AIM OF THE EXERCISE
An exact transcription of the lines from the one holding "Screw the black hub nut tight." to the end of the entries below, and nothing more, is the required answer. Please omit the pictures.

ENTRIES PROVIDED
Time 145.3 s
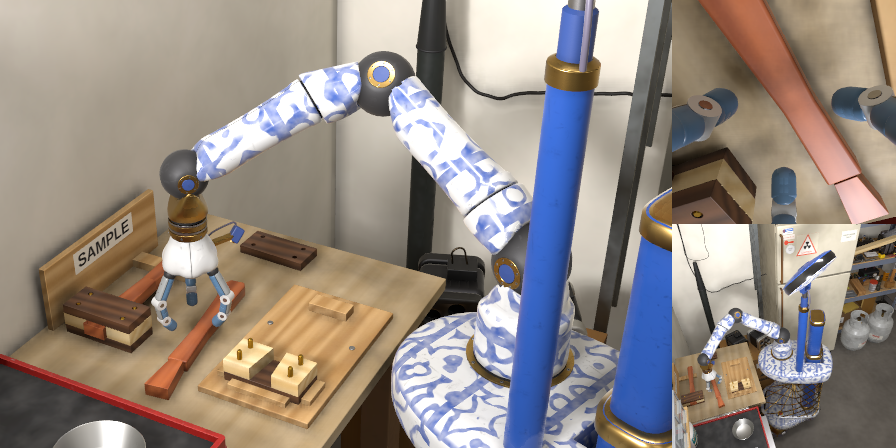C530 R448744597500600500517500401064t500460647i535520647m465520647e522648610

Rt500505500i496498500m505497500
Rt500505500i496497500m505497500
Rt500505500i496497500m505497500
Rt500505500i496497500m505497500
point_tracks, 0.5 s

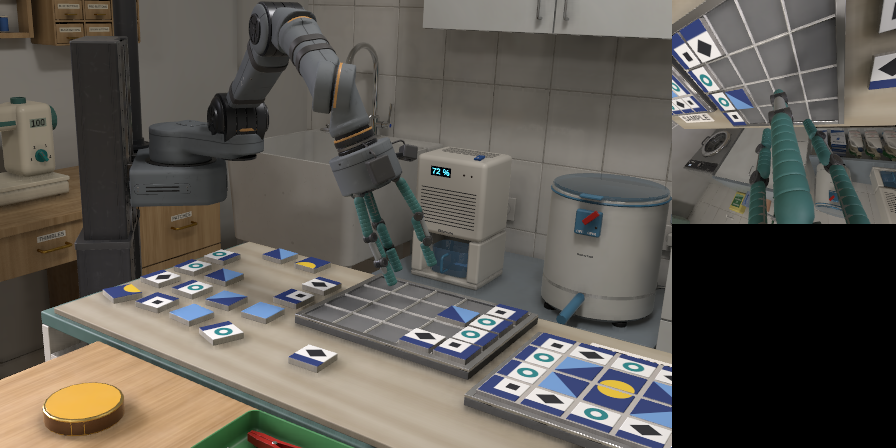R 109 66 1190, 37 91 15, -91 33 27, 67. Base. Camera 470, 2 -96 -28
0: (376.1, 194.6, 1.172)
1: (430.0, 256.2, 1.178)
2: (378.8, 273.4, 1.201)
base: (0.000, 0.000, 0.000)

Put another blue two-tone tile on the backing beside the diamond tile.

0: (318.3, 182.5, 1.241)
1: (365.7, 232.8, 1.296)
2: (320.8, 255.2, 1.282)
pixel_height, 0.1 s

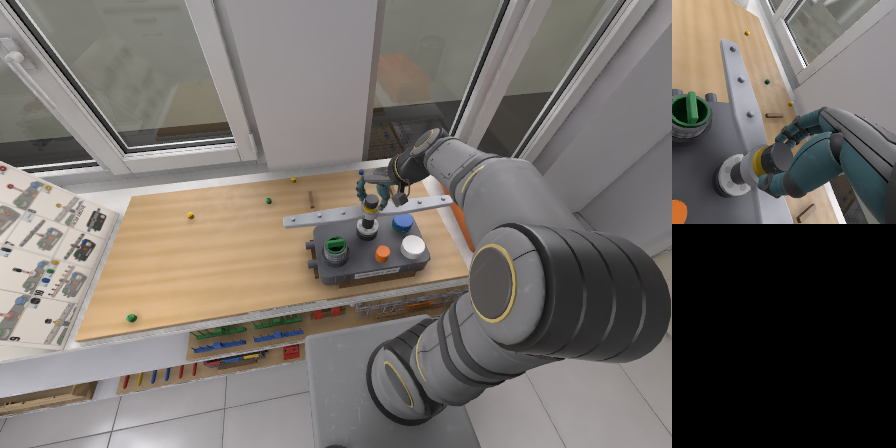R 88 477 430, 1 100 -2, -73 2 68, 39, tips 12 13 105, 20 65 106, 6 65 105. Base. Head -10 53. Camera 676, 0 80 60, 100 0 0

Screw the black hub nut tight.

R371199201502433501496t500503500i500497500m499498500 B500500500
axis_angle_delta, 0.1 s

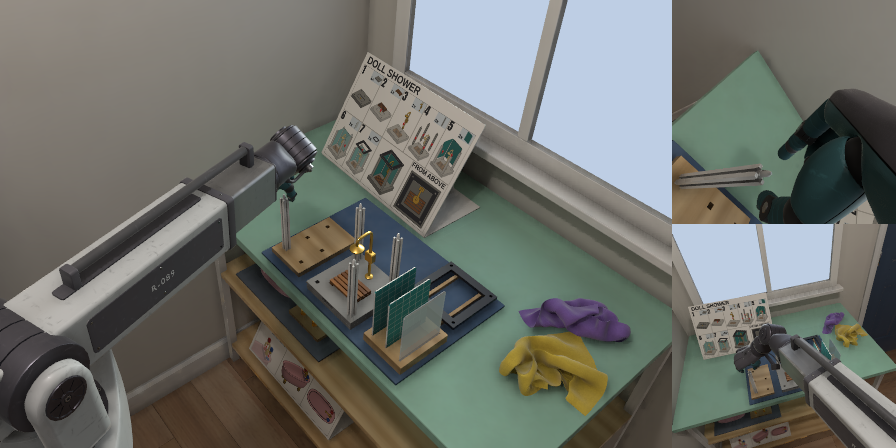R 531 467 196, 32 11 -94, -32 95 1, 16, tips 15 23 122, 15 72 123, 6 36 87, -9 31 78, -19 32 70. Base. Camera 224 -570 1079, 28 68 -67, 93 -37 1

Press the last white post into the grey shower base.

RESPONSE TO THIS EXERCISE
Screw the black hub nut tight.

R371199201502433501496t500503500i500497500m499498500 B500500500
axis_angle_delta, 0.1 s

R 531 467 196, 32 11 -94, -32 95 1, 16, tips 15 23 122, 15 72 123, 6 36 87, -9 31 78, -19 32 70. Base. Camera 224 -570 1079, 28 68 -67, 93 -37 1

Press the last white post into the grey shower base.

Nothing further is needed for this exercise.